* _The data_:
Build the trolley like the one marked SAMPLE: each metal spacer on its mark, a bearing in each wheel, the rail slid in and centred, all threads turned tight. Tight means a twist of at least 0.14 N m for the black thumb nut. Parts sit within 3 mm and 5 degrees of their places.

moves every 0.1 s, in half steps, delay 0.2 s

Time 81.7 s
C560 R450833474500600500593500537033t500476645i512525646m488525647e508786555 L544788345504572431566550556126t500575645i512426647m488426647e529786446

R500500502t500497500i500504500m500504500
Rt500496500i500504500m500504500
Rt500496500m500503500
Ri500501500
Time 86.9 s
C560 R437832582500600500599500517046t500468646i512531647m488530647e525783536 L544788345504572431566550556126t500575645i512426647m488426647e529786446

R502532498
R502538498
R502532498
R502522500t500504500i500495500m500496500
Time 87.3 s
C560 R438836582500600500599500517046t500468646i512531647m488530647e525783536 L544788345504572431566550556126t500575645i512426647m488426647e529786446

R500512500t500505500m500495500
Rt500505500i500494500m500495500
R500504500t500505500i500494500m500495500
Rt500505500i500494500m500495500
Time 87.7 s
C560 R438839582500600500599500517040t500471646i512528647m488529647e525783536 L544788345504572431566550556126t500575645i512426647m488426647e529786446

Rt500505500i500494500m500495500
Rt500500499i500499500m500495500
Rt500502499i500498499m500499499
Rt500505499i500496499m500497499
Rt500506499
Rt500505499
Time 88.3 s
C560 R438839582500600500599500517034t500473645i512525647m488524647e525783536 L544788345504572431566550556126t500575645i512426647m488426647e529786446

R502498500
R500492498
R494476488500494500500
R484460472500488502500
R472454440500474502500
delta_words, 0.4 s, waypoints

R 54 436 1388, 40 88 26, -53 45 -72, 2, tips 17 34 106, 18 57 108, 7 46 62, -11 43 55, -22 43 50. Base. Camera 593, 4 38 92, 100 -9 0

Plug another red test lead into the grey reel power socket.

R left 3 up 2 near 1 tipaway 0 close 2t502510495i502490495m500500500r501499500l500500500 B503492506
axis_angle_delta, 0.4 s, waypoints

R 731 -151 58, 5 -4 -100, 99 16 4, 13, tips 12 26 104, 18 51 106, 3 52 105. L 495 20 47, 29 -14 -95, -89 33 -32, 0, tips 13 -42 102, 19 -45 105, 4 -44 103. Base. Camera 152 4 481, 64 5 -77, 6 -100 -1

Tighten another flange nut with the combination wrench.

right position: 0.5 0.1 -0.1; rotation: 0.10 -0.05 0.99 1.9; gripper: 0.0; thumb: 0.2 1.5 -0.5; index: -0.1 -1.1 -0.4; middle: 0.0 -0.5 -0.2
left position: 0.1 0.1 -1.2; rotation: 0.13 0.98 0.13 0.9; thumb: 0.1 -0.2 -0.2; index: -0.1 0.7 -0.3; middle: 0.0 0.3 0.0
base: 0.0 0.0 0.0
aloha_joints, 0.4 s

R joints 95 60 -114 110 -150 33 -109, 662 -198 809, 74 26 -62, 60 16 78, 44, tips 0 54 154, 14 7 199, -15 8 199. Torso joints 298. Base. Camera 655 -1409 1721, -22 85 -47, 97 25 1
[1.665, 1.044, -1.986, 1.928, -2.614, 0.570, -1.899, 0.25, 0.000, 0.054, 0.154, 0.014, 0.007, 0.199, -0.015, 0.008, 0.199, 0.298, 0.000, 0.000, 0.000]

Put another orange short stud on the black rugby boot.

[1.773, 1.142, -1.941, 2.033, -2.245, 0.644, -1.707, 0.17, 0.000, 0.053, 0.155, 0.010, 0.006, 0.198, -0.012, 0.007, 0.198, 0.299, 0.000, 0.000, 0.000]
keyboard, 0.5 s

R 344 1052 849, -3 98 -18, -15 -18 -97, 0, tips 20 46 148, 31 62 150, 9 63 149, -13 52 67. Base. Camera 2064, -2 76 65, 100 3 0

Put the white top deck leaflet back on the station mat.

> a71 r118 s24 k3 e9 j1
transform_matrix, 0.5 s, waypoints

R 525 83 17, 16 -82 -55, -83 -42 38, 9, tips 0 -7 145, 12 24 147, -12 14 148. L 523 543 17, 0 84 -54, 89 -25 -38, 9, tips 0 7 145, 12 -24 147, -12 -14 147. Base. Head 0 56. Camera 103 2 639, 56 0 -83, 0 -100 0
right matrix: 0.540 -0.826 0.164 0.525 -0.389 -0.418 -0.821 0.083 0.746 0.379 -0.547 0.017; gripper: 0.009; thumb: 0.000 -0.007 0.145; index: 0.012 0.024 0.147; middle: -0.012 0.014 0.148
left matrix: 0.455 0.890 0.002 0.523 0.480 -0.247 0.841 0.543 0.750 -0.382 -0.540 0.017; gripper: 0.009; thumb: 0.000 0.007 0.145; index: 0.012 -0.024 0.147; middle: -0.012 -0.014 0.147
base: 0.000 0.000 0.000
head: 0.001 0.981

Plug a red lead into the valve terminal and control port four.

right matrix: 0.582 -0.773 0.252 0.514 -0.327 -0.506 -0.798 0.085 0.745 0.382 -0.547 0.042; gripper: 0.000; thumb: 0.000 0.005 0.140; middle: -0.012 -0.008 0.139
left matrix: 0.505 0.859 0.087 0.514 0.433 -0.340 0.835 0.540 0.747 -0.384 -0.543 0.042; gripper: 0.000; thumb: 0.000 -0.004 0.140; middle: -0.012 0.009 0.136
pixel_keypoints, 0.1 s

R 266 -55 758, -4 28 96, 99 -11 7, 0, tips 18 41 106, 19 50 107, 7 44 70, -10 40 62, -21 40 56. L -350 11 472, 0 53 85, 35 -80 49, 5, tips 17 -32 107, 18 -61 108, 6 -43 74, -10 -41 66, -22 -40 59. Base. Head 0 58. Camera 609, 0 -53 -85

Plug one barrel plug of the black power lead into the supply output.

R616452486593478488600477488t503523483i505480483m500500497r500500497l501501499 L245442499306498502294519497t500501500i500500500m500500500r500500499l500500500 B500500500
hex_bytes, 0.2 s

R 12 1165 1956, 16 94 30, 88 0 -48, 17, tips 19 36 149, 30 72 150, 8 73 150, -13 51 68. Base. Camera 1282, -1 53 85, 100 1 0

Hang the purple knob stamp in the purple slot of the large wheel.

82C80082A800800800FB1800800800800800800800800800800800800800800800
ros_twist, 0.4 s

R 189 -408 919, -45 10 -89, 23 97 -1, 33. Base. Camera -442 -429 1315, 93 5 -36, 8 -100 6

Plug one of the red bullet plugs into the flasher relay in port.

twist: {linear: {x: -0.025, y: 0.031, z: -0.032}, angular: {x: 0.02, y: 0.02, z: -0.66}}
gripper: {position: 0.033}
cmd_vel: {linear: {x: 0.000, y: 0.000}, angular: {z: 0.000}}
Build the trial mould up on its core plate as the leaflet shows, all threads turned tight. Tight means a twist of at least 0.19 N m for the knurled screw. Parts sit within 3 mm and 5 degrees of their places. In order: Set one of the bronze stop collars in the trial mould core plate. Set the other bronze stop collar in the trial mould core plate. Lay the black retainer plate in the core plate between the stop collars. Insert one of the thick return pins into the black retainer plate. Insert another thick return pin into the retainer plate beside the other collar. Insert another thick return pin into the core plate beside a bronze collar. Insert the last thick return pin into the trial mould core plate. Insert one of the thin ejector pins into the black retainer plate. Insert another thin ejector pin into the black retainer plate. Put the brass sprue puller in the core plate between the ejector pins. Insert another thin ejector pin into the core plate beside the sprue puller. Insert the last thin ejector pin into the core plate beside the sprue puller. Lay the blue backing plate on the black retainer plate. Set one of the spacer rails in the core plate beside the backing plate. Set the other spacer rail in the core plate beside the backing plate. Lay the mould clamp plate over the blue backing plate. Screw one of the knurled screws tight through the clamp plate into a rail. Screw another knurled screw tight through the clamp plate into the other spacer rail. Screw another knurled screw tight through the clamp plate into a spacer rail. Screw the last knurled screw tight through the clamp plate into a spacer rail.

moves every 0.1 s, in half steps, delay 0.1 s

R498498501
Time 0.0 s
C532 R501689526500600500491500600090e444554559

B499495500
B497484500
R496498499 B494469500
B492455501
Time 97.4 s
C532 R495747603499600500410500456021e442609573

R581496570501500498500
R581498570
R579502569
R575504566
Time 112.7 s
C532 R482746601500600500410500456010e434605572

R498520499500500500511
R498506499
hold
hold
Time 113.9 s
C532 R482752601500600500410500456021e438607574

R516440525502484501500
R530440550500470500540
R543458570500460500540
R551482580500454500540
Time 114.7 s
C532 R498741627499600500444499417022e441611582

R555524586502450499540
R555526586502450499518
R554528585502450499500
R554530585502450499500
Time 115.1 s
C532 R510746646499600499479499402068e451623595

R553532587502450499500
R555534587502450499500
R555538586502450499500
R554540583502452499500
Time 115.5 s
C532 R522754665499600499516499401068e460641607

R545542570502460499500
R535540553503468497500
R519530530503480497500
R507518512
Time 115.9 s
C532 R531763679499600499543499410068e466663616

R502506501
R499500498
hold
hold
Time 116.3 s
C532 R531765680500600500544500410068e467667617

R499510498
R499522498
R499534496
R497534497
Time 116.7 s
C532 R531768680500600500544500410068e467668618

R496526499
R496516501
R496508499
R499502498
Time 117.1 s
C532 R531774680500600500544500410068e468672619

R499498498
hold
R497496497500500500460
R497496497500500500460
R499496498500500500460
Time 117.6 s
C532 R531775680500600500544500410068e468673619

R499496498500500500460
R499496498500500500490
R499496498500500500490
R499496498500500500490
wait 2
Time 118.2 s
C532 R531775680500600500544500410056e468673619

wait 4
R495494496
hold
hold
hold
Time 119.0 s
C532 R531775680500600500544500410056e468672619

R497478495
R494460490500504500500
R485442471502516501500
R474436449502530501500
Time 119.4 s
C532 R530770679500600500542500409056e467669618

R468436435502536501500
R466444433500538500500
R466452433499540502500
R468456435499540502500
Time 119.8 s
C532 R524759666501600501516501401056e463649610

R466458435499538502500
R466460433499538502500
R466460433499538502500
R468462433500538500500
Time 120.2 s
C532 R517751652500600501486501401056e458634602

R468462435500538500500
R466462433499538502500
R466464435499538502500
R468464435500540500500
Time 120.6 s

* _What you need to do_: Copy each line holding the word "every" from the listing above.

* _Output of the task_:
moves every 0.1 s, in half steps, delay 0.2 s
moves every 0.1 s, in half steps, delay 0.1 s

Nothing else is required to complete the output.